Globo é alvo de investigação do MPF após supostas irregularidades em acesso a área restrita de Aeroporto
Inquérito apura se equipe de reportagem entrou em área restrita sem cumprir protocolos de segurança.
- Foto: reprodução
Resumo
- O que aconteceu: O Ministério Público Federal abriu inquérito para investigar o acesso de uma equipe da Globo ao Aeroporto do Galeão.
- Suspeita: A reportagem teria entrado em área restrita sem passar por procedimentos obrigatórios de segurança.
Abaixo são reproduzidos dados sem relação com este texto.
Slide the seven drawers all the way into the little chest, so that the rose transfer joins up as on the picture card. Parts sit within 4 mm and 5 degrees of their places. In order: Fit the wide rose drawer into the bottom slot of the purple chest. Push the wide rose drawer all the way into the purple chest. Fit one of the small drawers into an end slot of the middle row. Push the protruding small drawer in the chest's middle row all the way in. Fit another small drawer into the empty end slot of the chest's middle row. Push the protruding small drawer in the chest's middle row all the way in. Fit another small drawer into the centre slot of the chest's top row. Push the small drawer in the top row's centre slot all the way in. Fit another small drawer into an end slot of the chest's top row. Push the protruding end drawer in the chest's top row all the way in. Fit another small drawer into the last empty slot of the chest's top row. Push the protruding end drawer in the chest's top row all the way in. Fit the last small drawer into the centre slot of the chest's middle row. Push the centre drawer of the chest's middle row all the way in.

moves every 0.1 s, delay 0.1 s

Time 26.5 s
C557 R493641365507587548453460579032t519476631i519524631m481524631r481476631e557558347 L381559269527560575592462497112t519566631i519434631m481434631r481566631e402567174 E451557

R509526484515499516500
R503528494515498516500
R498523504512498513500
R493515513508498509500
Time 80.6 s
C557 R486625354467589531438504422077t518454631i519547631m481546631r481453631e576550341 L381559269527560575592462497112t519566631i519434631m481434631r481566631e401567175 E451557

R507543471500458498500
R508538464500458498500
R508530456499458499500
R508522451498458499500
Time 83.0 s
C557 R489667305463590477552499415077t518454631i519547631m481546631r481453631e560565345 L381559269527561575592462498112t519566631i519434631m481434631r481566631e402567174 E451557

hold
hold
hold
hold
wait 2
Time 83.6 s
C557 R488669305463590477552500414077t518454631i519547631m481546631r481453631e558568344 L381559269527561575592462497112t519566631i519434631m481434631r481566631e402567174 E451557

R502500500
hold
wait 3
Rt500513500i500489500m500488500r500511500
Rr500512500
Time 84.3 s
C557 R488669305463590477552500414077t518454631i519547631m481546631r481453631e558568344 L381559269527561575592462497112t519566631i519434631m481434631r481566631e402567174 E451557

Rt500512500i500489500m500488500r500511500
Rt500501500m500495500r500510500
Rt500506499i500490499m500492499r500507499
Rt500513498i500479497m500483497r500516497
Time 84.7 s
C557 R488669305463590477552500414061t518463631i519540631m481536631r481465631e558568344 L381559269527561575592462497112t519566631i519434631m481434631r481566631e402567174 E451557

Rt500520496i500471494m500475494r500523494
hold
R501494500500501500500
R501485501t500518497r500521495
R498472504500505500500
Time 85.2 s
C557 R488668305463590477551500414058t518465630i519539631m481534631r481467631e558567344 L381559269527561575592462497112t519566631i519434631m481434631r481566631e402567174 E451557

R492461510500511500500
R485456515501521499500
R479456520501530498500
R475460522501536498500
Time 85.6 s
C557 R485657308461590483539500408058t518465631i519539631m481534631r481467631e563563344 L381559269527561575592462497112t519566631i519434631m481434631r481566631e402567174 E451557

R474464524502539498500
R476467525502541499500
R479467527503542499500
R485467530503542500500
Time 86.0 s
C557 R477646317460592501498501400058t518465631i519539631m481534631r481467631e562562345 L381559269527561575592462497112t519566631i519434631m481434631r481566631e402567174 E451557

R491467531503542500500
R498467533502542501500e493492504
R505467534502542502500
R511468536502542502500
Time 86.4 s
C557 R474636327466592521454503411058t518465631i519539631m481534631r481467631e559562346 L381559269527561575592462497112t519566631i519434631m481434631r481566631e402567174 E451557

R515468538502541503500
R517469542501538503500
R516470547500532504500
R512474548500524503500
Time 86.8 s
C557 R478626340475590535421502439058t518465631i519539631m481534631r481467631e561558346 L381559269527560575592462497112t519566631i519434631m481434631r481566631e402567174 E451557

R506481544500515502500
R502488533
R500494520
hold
- Resposta da Globo: A emissora afirma que cumpriu todos os protocolos exigidos pelos órgãos competentes.
- Investigação: O MPF também apura o acesso de servidores públicos e policiais civis a áreas restritas do terminal.
Notícias do Brasil – O Ministério Público Federal (MPF) instaurou um inquérito para apurar possíveis irregularidades no acesso de uma equipe de reportagem da Globo a uma área restrita do Aeroporto Internacional do Galeão, no Rio de Janeiro.
Segundo documentos aos quais o jornal Folha de S.Paulo teve acesso, a investigação busca esclarecer se a equipe entrou na área destinada às operações da Receita Federal sem cumprir os procedimentos obrigatórios de segurança exigidos para esse tipo de acesso.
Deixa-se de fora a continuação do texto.